Lucia spared him all the embarrassments of that approach As if she had divined his feeling, she turned, she came forward to meet him, she held out her hand and smiled as she would have smiled if nothing had happened.

His hand trembled visibly as it dropped from hers. He hid it in his breast pocket, where it pretended to be looking for things.

"Miss Palliser said she thought you would see me—"

"Yes, I wanted to see you; I would have sent for you if you had not come. Sit down, please."

She sat down herself, in her old place at the writing table.

He took the chair beside her and leaned back, resting his arm on the table. She turned so as to face him.

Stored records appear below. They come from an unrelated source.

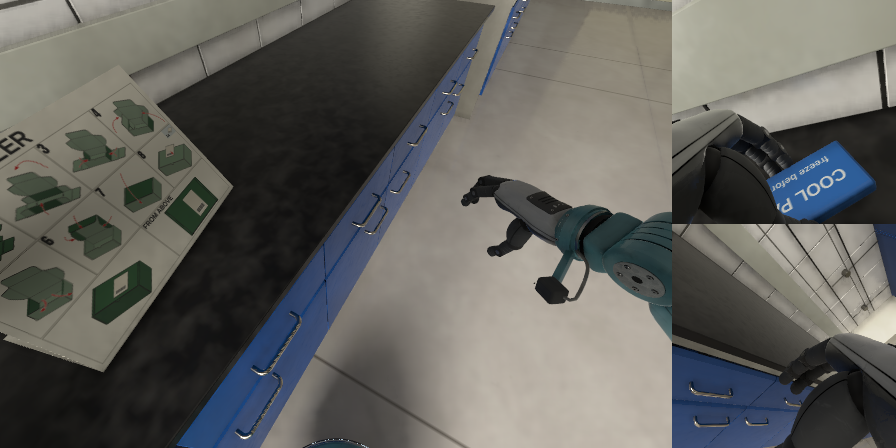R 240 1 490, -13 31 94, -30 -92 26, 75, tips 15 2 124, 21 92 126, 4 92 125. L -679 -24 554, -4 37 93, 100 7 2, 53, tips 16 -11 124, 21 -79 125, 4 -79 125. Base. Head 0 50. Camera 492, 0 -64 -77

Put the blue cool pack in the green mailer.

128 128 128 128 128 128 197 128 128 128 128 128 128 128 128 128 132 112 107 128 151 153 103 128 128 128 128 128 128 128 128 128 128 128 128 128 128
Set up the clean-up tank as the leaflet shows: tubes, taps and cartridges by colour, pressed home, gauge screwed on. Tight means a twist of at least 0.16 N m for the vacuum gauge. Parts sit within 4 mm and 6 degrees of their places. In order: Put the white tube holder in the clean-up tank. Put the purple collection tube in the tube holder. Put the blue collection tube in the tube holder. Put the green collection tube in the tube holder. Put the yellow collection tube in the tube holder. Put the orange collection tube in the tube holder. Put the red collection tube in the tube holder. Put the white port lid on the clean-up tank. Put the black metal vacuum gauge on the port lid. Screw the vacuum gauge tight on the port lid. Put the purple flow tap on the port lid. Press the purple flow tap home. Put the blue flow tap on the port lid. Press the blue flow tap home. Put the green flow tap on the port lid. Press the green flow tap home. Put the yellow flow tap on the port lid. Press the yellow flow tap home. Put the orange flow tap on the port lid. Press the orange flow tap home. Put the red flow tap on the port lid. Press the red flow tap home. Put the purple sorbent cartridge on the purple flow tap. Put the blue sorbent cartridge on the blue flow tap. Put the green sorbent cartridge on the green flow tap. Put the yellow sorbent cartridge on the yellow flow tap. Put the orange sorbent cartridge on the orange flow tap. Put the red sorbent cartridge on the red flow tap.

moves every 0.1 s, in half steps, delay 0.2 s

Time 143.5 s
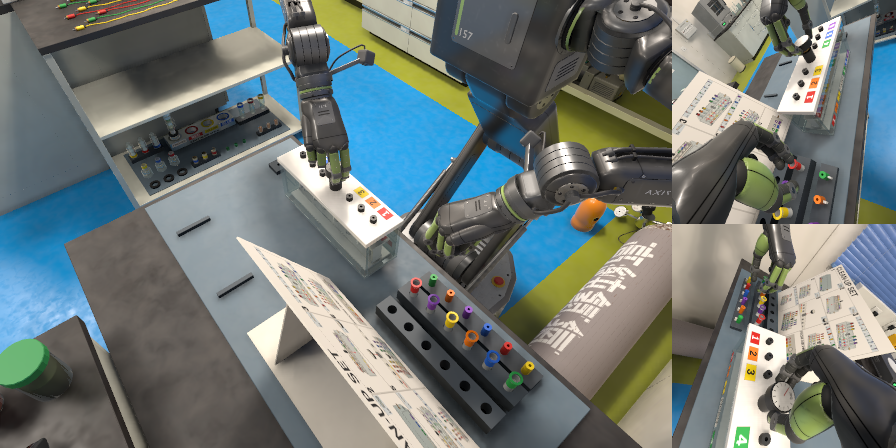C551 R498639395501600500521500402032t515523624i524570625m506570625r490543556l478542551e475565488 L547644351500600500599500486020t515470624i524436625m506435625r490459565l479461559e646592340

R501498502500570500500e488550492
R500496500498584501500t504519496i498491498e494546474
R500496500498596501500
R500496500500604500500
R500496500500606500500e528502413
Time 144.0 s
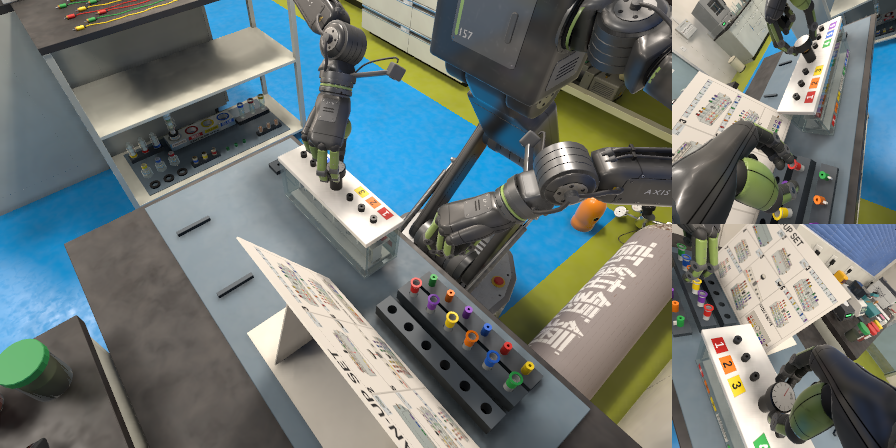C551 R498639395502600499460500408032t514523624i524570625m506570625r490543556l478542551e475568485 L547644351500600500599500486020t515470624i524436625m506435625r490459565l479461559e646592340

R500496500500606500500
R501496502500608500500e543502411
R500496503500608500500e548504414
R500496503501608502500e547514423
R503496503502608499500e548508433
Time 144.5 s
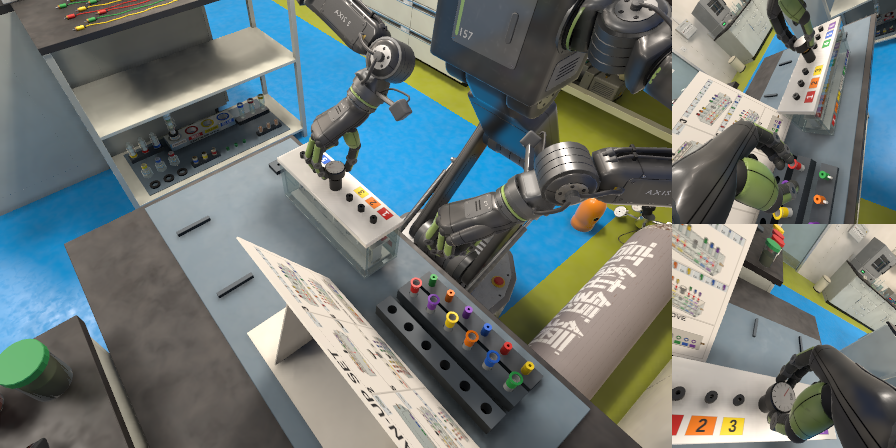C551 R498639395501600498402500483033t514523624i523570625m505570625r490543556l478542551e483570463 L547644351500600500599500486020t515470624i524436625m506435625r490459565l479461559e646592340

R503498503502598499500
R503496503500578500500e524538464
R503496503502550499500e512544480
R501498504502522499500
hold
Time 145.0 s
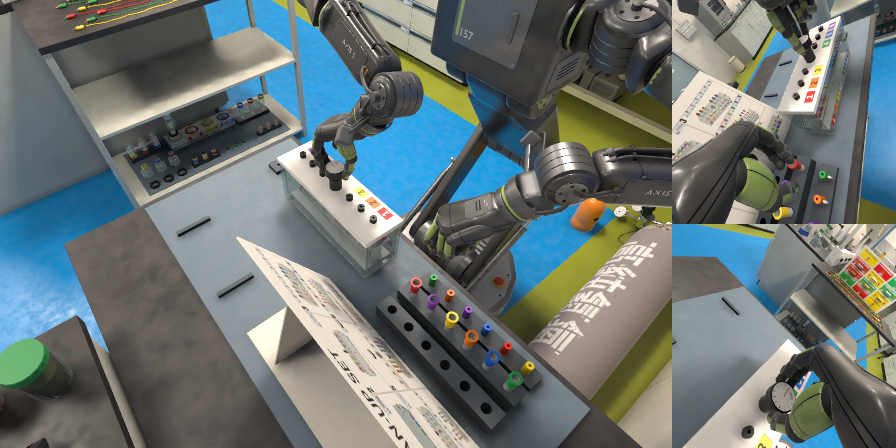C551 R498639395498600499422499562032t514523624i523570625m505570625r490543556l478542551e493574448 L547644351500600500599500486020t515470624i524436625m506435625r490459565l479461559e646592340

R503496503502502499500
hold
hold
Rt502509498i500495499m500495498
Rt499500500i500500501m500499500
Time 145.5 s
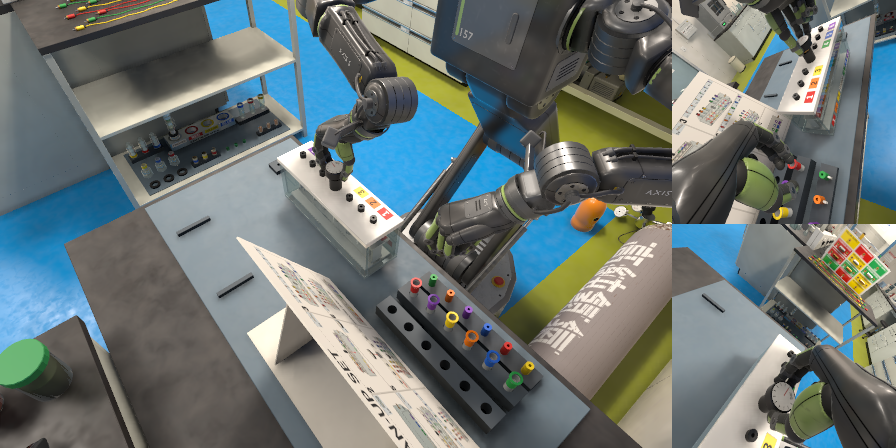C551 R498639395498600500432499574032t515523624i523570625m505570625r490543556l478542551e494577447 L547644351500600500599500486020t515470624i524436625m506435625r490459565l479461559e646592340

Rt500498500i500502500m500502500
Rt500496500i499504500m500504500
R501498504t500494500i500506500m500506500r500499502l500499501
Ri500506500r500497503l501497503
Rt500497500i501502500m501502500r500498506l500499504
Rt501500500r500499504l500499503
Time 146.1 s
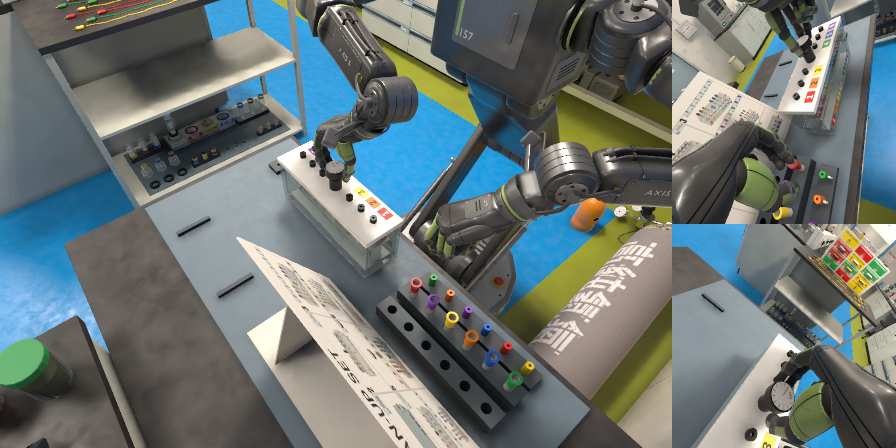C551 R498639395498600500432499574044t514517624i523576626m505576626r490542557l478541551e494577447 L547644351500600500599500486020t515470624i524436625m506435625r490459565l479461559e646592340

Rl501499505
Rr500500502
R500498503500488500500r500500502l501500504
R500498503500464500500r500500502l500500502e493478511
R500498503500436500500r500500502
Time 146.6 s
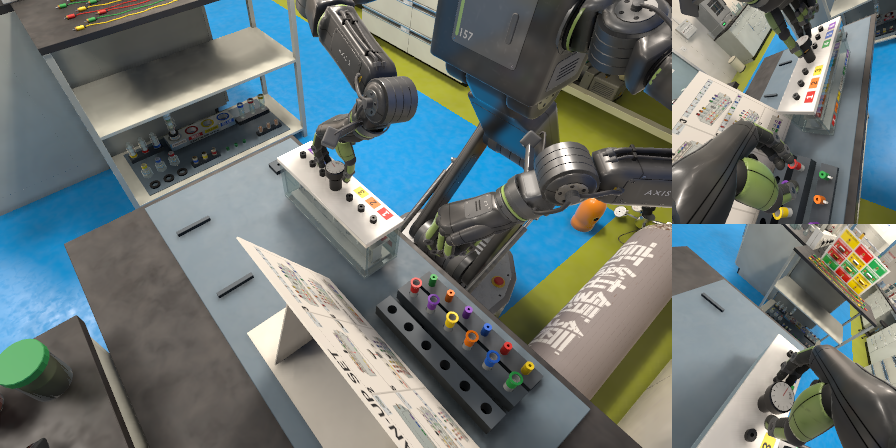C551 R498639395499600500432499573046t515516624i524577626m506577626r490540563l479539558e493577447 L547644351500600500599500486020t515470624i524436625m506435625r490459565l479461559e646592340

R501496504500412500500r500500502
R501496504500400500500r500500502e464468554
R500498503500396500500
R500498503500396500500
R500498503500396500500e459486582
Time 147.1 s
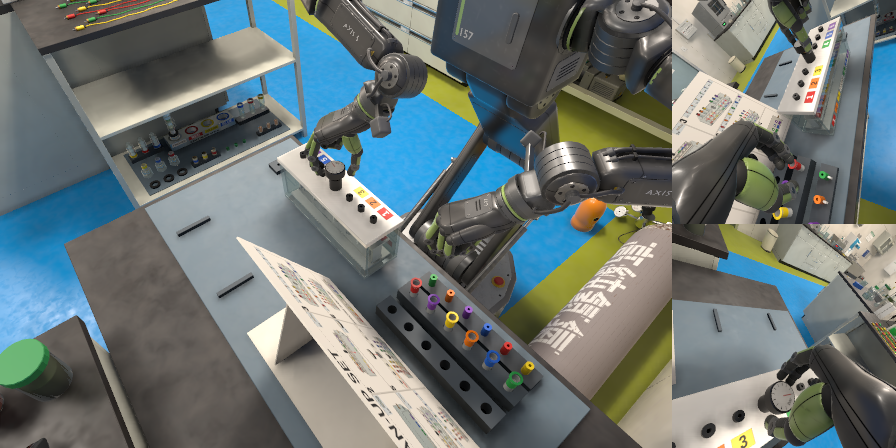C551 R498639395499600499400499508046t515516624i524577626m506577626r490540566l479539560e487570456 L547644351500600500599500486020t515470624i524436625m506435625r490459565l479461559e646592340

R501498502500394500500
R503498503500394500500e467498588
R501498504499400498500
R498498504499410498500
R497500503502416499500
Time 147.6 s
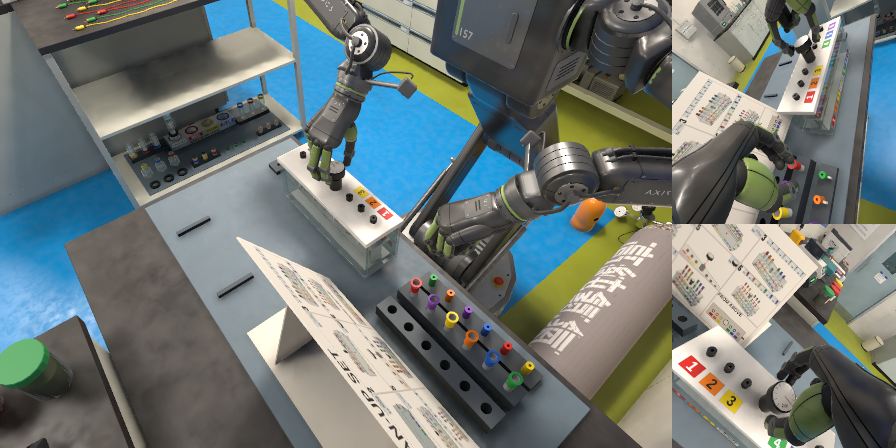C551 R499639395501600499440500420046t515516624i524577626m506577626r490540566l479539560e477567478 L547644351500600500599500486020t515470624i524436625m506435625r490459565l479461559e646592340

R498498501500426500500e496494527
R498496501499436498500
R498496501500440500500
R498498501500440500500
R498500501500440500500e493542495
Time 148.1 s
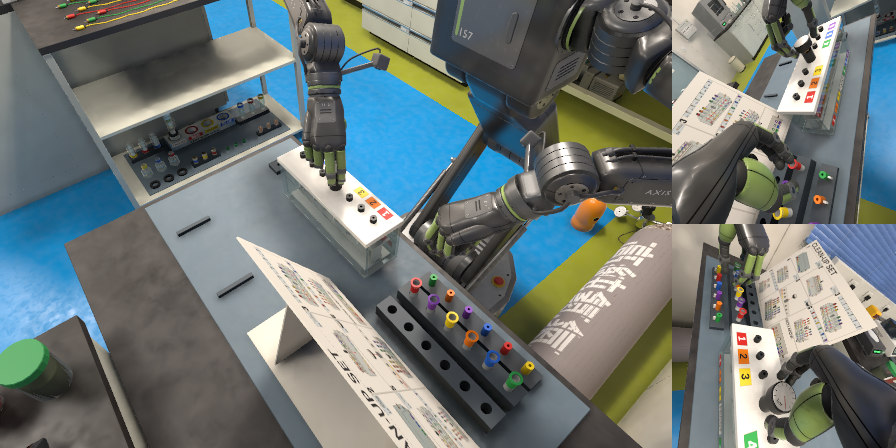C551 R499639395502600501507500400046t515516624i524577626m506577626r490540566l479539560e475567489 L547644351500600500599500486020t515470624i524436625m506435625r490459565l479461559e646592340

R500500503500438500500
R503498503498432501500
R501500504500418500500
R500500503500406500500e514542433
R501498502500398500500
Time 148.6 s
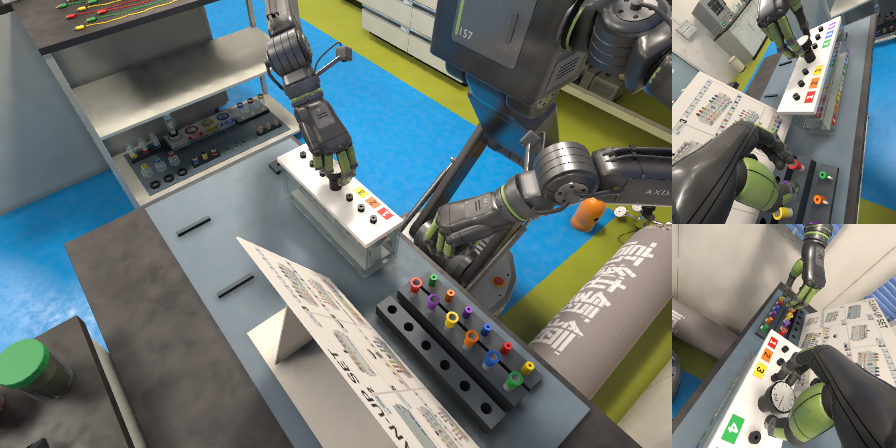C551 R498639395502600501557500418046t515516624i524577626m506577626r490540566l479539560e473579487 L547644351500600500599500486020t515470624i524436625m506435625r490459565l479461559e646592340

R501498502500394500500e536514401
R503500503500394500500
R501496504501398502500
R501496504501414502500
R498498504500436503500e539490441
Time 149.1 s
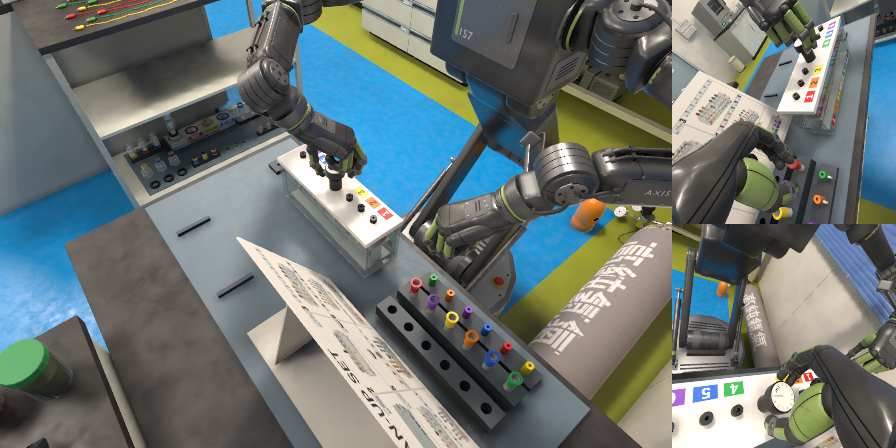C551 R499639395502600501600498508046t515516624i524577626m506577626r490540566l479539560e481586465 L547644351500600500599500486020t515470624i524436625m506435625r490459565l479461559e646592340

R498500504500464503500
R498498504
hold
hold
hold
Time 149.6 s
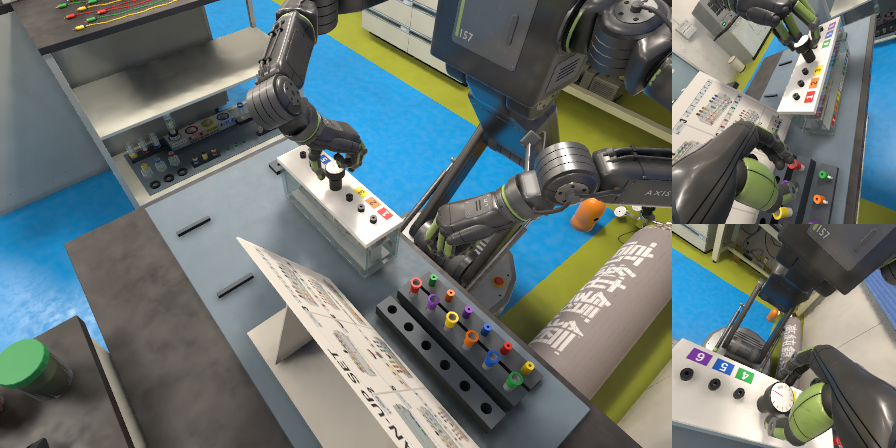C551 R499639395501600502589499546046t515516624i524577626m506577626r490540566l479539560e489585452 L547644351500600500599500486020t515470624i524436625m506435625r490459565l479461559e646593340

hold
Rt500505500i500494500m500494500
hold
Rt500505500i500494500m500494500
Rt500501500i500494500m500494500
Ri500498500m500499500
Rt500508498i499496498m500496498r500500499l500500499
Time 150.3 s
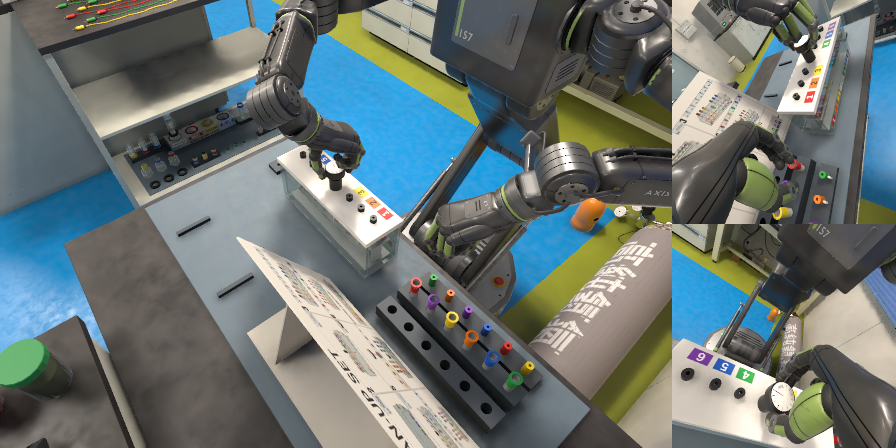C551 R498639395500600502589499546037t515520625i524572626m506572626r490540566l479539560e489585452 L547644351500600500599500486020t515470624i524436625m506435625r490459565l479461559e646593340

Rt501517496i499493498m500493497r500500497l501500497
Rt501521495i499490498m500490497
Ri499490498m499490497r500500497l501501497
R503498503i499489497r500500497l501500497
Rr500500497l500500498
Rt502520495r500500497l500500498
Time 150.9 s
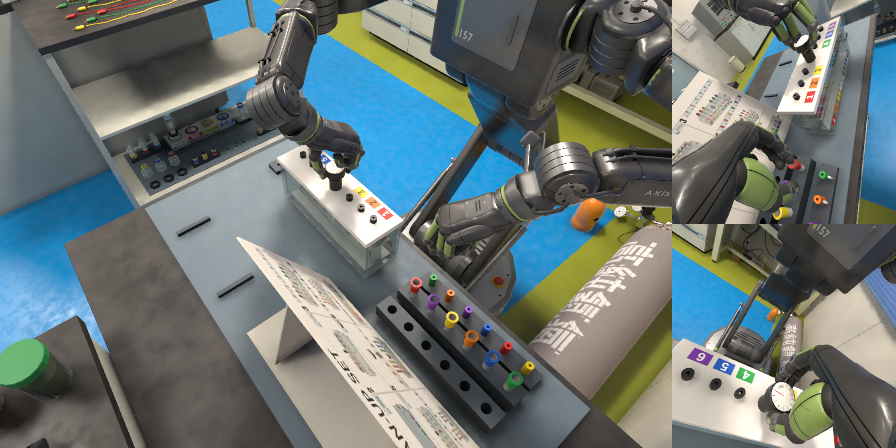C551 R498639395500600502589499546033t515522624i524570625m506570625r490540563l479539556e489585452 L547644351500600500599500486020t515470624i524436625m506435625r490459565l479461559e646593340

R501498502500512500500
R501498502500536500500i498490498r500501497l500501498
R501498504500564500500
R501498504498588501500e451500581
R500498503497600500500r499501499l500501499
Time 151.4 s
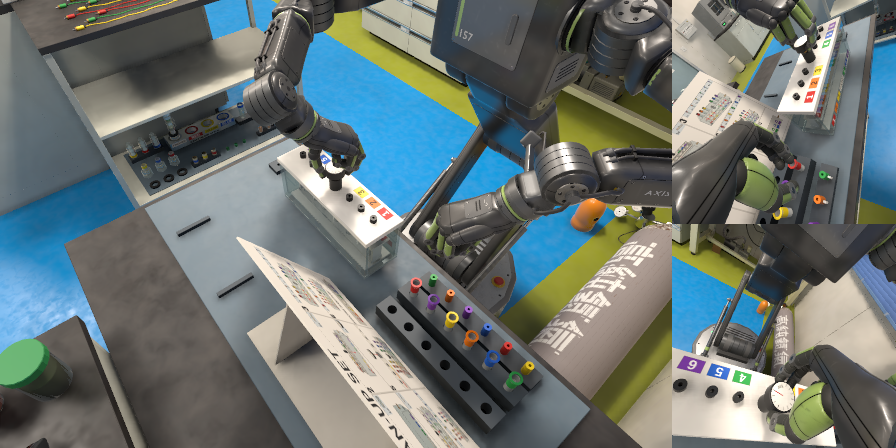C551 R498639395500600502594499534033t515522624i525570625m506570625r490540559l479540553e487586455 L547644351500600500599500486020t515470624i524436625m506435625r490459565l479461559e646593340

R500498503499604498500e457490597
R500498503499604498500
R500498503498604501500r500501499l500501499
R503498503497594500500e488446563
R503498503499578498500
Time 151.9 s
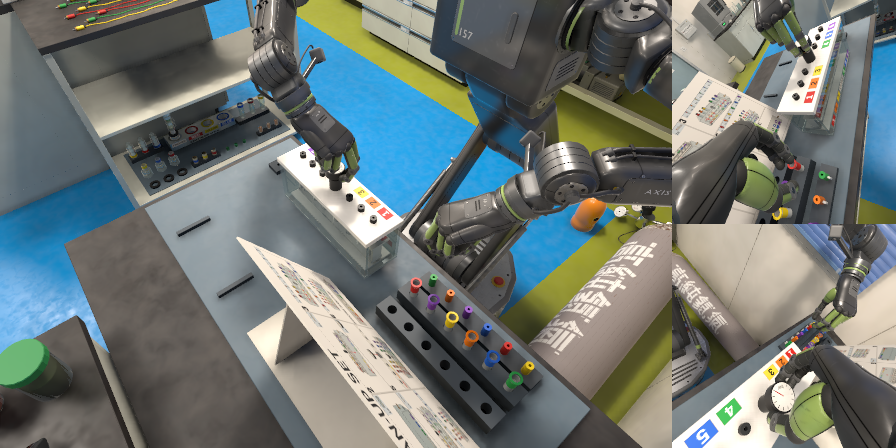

She was not so changed but that his hungry and unhappy eyes could rest on her, appeased and comforted. And yet she was changed, too. Her girlhood, with all its innocence of suffering, had died in her. But the touch of that death was masterly, it had redeemed her beauty from the vagueness of its youth. Grief, that drags or sharpens or deforms the faces of older women, had given to hers the precision that it lacked. There was a faint sallow tinge in the whiteness of her skin, and her eyelids drooped as if she were tired to the point of exhaustion. He noticed, too, the pathetic tension that restrained the quivering of her mouth. It was the upper lip that trembled.

"You have been ill?" she said.

And as he answered that, "Oh, it was nothing," he was aware for the first time how very much it had been. She too was aware of it.

She expressed her concern; she hoped that they had looked after him well at the hotel.